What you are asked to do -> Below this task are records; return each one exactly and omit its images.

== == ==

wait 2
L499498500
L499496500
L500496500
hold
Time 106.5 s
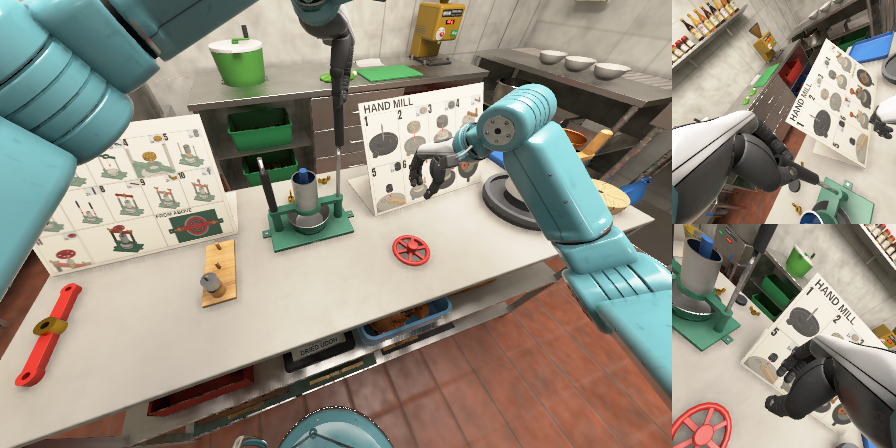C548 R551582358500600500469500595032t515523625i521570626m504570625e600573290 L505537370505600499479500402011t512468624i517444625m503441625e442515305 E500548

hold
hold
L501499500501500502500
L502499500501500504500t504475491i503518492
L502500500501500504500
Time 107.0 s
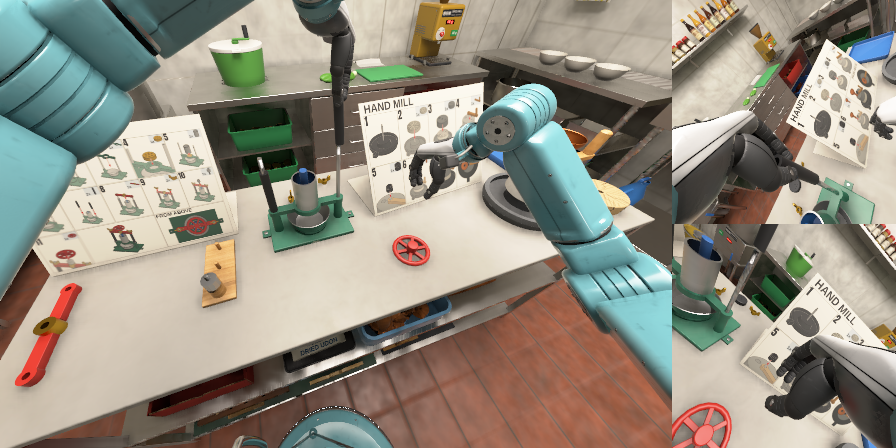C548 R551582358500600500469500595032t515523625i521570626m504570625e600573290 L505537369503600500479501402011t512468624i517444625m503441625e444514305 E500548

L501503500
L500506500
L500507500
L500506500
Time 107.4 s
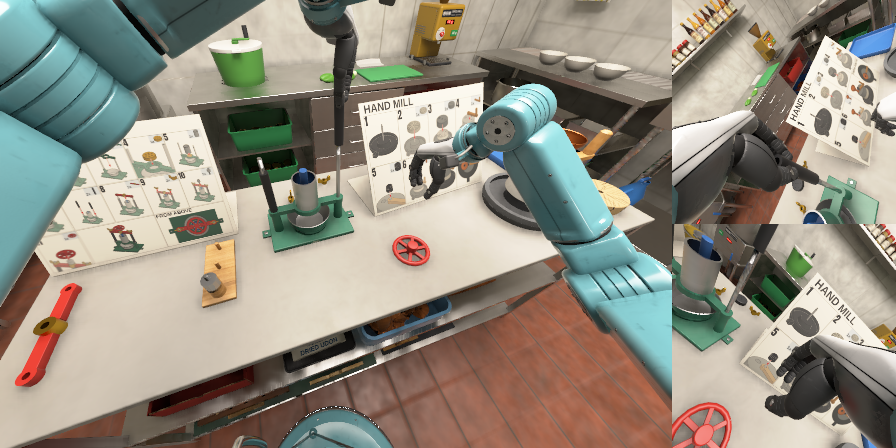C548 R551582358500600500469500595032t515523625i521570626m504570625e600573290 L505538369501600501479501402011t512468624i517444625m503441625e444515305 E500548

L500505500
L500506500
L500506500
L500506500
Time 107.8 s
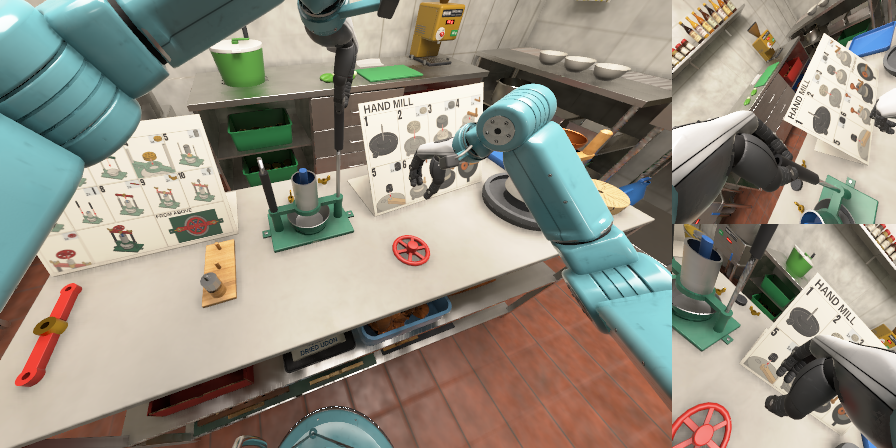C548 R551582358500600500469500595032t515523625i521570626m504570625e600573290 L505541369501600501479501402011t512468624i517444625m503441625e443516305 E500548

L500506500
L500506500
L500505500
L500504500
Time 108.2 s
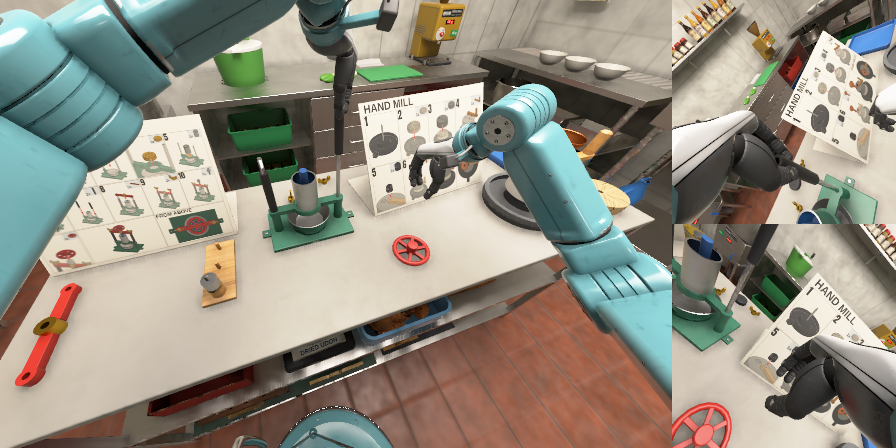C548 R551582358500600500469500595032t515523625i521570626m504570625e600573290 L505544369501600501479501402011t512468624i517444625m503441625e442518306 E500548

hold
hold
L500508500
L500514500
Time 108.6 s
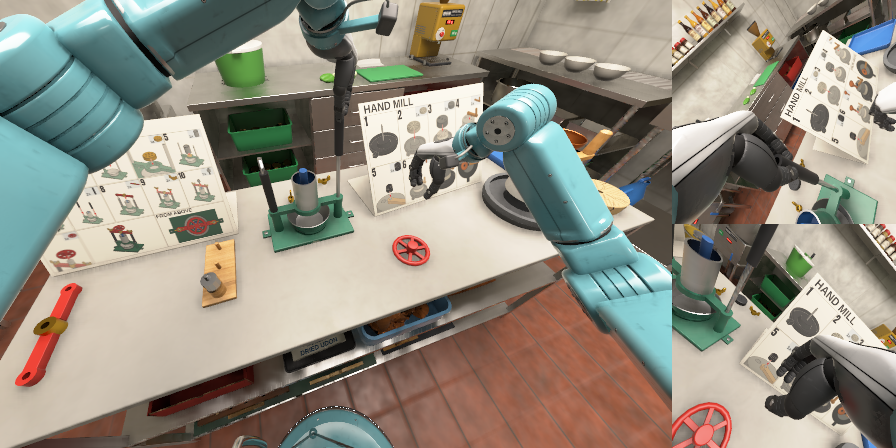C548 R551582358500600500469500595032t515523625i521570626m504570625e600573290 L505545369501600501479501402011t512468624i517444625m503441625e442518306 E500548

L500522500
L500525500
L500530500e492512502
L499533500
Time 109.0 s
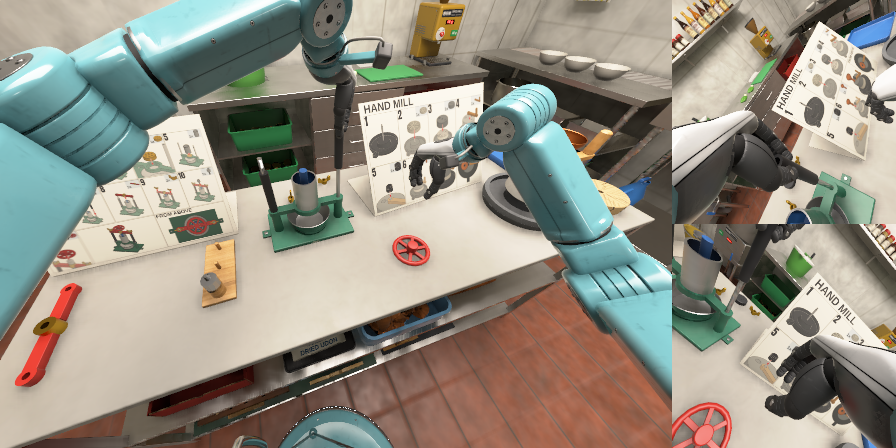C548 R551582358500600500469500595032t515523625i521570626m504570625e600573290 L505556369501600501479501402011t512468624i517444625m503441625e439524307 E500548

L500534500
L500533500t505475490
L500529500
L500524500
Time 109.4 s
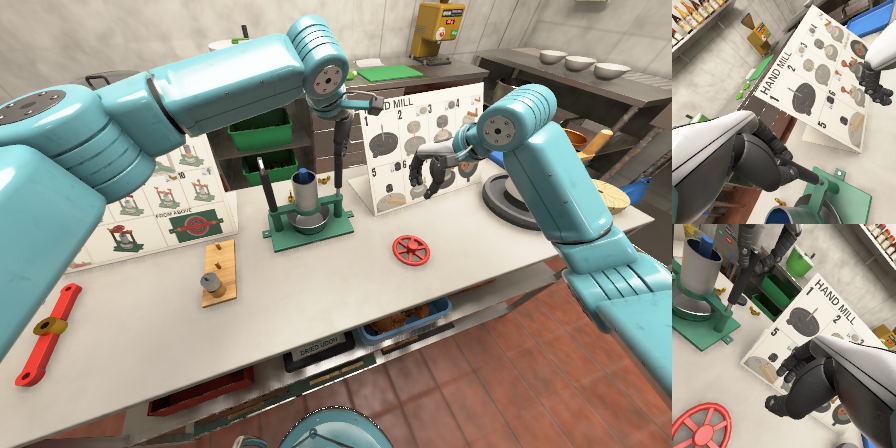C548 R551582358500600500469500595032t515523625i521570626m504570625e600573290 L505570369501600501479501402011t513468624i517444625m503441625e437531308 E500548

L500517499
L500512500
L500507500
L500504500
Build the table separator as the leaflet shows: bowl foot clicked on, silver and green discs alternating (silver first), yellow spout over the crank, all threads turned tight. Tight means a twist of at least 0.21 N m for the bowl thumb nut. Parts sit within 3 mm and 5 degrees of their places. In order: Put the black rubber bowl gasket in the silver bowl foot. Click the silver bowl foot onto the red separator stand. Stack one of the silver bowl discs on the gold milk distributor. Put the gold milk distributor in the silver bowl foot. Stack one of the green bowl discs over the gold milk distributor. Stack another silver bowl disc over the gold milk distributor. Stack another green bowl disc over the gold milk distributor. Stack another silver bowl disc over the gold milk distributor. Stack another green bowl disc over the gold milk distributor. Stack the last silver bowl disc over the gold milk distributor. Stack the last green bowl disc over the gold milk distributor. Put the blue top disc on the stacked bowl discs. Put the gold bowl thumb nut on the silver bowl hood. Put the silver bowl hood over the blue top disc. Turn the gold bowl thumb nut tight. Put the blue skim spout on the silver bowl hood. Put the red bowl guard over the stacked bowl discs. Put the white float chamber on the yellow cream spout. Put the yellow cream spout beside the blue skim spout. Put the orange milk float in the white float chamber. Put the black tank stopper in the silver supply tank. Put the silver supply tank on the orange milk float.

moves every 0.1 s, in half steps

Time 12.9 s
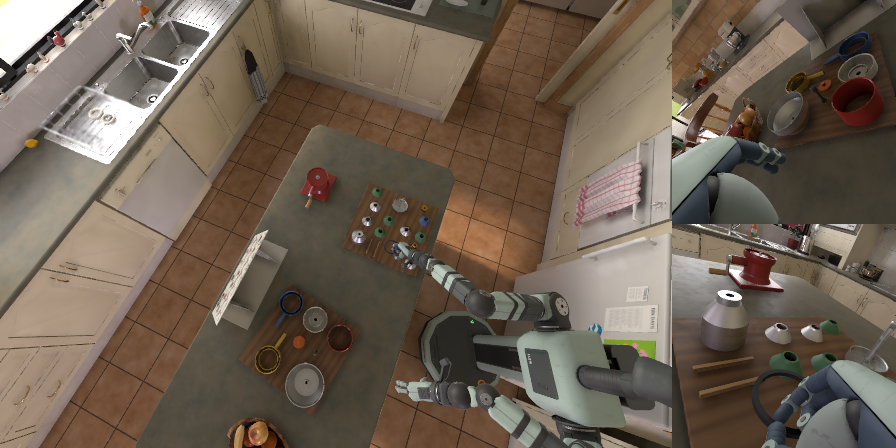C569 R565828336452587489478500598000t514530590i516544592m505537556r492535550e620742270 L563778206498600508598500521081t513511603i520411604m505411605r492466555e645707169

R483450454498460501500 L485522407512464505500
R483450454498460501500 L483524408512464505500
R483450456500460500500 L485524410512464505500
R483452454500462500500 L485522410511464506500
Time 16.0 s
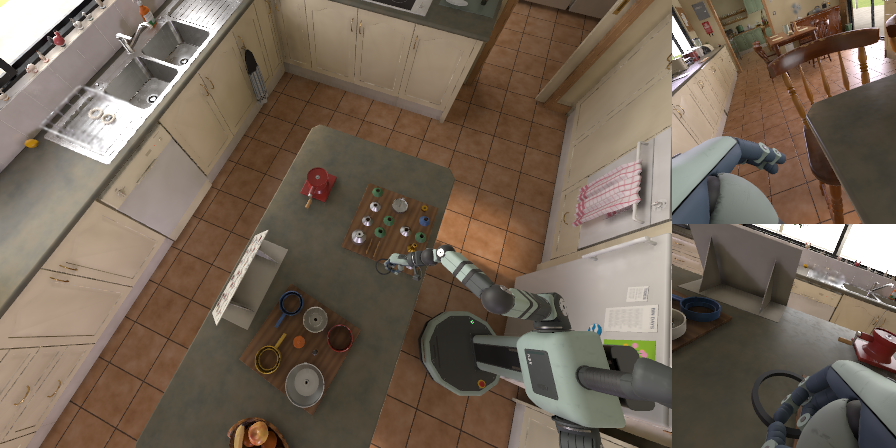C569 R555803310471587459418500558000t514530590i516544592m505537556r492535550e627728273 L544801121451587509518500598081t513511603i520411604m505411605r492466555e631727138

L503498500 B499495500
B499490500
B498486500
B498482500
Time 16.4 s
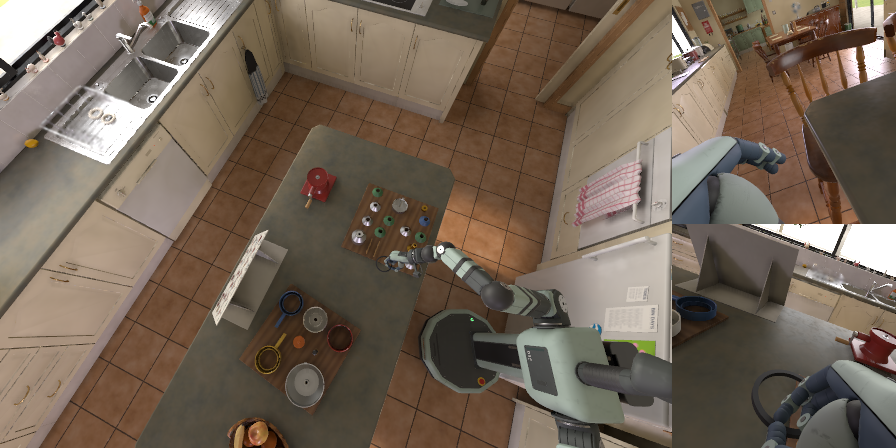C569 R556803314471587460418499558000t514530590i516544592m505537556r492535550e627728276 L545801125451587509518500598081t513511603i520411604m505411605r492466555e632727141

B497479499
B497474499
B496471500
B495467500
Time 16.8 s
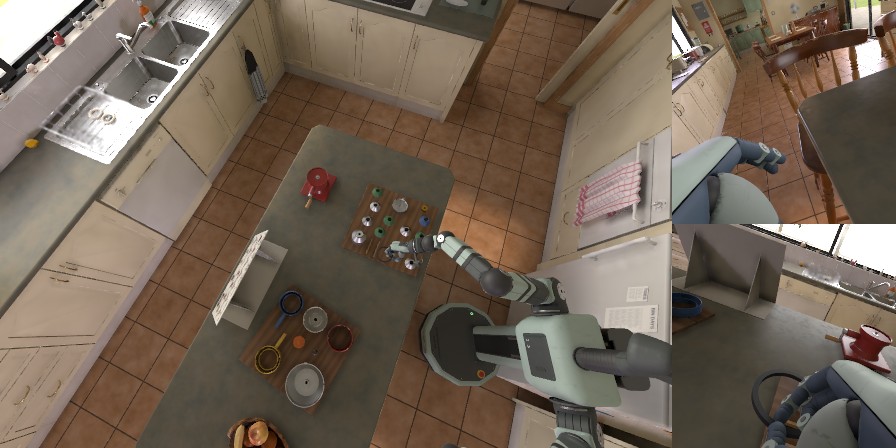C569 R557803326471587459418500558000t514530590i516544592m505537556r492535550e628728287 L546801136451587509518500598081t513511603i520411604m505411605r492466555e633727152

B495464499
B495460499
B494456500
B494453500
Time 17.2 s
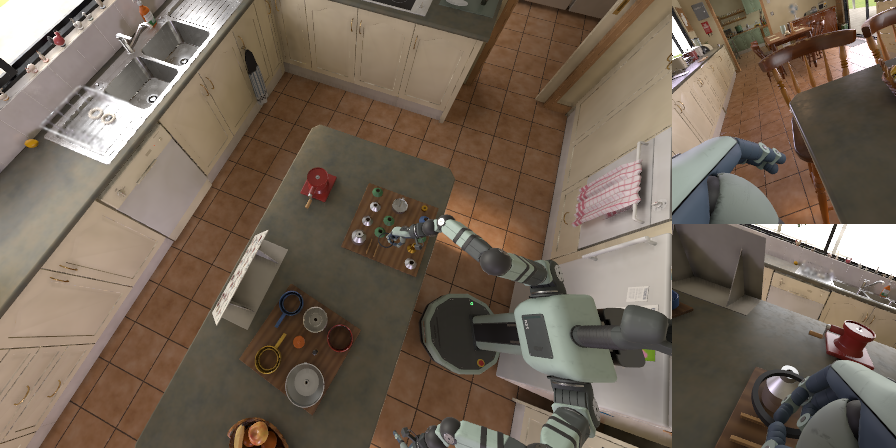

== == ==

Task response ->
wait 2
L499498500
L499496500
L500496500
hold
Time 106.5 s
C548 R551582358500600500469500595032t515523625i521570626m504570625e600573290 L505537370505600499479500402011t512468624i517444625m503441625e442515305 E500548

hold
hold
L501499500501500502500
L502499500501500504500t504475491i503518492
L502500500501500504500
Time 107.0 s
C548 R551582358500600500469500595032t515523625i521570626m504570625e600573290 L505537369503600500479501402011t512468624i517444625m503441625e444514305 E500548

L501503500
L500506500
L500507500
L500506500
Time 107.4 s
C548 R551582358500600500469500595032t515523625i521570626m504570625e600573290 L505538369501600501479501402011t512468624i517444625m503441625e444515305 E500548

L500505500
L500506500
L500506500
L500506500
Time 107.8 s
C548 R551582358500600500469500595032t515523625i521570626m504570625e600573290 L505541369501600501479501402011t512468624i517444625m503441625e443516305 E500548

L500506500
L500506500
L500505500
L500504500
Time 108.2 s
C548 R551582358500600500469500595032t515523625i521570626m504570625e600573290 L505544369501600501479501402011t512468624i517444625m503441625e442518306 E500548

hold
hold
L500508500
L500514500
Time 108.6 s
C548 R551582358500600500469500595032t515523625i521570626m504570625e600573290 L505545369501600501479501402011t512468624i517444625m503441625e442518306 E500548

L500522500
L500525500
L500530500e492512502
L499533500
Time 109.0 s
C548 R551582358500600500469500595032t515523625i521570626m504570625e600573290 L505556369501600501479501402011t512468624i517444625m503441625e439524307 E500548

L500534500
L500533500t505475490
L500529500
L500524500
Time 109.4 s
C548 R551582358500600500469500595032t515523625i521570626m504570625e600573290 L505570369501600501479501402011t513468624i517444625m503441625e437531308 E500548

L500517499
L500512500
L500507500
L500504500
Build the table separator as the leaflet shows: bowl foot clicked on, silver and green discs alternating (silver first), yellow spout over the crank, all threads turned tight. Tight means a twist of at least 0.21 N m for the bowl thumb nut. Parts sit within 3 mm and 5 degrees of their places. In order: Put the black rubber bowl gasket in the silver bowl foot. Click the silver bowl foot onto the red separator stand. Stack one of the silver bowl discs on the gold milk distributor. Put the gold milk distributor in the silver bowl foot. Stack one of the green bowl discs over the gold milk distributor. Stack another silver bowl disc over the gold milk distributor. Stack another green bowl disc over the gold milk distributor. Stack another silver bowl disc over the gold milk distributor. Stack another green bowl disc over the gold milk distributor. Stack the last silver bowl disc over the gold milk distributor. Stack the last green bowl disc over the gold milk distributor. Put the blue top disc on the stacked bowl discs. Put the gold bowl thumb nut on the silver bowl hood. Put the silver bowl hood over the blue top disc. Turn the gold bowl thumb nut tight. Put the blue skim spout on the silver bowl hood. Put the red bowl guard over the stacked bowl discs. Put the white float chamber on the yellow cream spout. Put the yellow cream spout beside the blue skim spout. Put the orange milk float in the white float chamber. Put the black tank stopper in the silver supply tank. Put the silver supply tank on the orange milk float.

moves every 0.1 s, in half steps

Time 12.9 s
C569 R565828336452587489478500598000t514530590i516544592m505537556r492535550e620742270 L563778206498600508598500521081t513511603i520411604m505411605r492466555e645707169

R483450454498460501500 L485522407512464505500
R483450454498460501500 L483524408512464505500
R483450456500460500500 L485524410512464505500
R483452454500462500500 L485522410511464506500
Time 16.0 s
C569 R555803310471587459418500558000t514530590i516544592m505537556r492535550e627728273 L544801121451587509518500598081t513511603i520411604m505411605r492466555e631727138

L503498500 B499495500
B499490500
B498486500
B498482500
Time 16.4 s
C569 R556803314471587460418499558000t514530590i516544592m505537556r492535550e627728276 L545801125451587509518500598081t513511603i520411604m505411605r492466555e632727141

B497479499
B497474499
B496471500
B495467500
Time 16.8 s
C569 R557803326471587459418500558000t514530590i516544592m505537556r492535550e628728287 L546801136451587509518500598081t513511603i520411604m505411605r492466555e633727152

B495464499
B495460499
B494456500
B494453500
Time 17.2 s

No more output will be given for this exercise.